Кенни искоса, с очевидным весельем, взглянул на Джорджа.

— Знаете что, Сэр? Спорим, если вы увидите Бога, вы нам не скажете.

— Почему вы так думаете?

— Лоис так думает. Что вы себе на уме. Вот как этим утром, например, когда вы слушали ту чепуху, что мы несли о Хаксли…

— Ну, положим, не вы. Кажется, вы ни разу рта не раскрыли.

— Я наблюдал за вами… Кроме шуток, думаю, Лоис права! Сначала вы позволяете нам молоть чушь, потом вправляете мозги. Я не говорю, что вы нас ничему не учите, вы рассказываете интереснейшие вещи, но никогда не скажете всего, что знаете…

Джордж чувствует себя удивительно польщенным. Он впервые слышит от Кенни подобное. И ему трудно отказаться от предлагаемой соблазнительной роли.

— Что же, может и так, в некоторой степени. Видите ли, Кенни, есть вещи, о существовании которых не знаешь, пока тебя не спросят.

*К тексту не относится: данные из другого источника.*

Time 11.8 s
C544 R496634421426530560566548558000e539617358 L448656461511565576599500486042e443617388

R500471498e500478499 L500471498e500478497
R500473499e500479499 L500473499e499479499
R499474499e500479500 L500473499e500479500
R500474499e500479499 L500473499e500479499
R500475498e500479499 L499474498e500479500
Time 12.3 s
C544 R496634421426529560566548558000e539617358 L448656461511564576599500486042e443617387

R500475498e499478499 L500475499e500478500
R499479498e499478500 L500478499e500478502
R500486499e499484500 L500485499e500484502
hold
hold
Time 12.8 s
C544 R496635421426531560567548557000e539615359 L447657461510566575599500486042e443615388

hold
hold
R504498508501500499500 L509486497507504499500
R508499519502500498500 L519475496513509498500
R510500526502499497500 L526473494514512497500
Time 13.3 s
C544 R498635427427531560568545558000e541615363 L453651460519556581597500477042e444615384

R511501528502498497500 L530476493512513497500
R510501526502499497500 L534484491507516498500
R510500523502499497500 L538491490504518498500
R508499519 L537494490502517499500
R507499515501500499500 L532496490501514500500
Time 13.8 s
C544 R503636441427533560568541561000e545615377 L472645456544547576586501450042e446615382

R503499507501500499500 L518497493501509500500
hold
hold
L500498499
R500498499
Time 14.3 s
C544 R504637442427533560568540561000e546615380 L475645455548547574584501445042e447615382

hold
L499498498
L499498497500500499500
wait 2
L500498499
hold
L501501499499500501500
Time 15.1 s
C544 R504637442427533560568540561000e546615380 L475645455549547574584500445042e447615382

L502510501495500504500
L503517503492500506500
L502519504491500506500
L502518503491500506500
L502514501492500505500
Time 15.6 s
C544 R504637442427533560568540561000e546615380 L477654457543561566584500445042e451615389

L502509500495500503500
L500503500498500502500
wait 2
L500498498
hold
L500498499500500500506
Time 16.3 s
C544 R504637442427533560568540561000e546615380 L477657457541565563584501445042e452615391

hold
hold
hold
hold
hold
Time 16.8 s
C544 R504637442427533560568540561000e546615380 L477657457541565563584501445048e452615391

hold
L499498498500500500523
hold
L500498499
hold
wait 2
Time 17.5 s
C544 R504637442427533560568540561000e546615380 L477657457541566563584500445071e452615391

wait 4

Они подошли к теннисным кортам. На каждом силуэты движущихся фигур. Джордж молниеносным взглядом знатока определяет, что утренняя пара ушла, а эти игроки физически малопривлекательны. На ближайшем корте немолодой толстяк-преподаватель усиленно сгоняет жир в паре с девицей с волосатыми ногами.

— Чтобы отвечать, — продолжает Джордж многозначительно, — надо, чтобы тебя спрашивали. Вот только нужные вопросы задают редко. Большинство людей мало чем интересуется…

Кенни молчит. Размышляет об услышанном? Собирается о чем-то спросить? Пульс Джорджа авансом учащается.

— Дело не в том, что я предпочитаю быть себе на уме, — заговорил он, глядя в землю и как бы ни к кому не обращаясь. — Знаете, Кенни, часто хочется высказать, обсудить все без утайки. Но в классе это невозможно. Всегда кто-нибудь не так поймет…

Молчание. Джордж бросает в его сторону быстрый взгляд. Кенни смотрит, хотя и без особого интереса, на мохноногую девицу. Возможно, он его даже не слышал. Невозможно понять.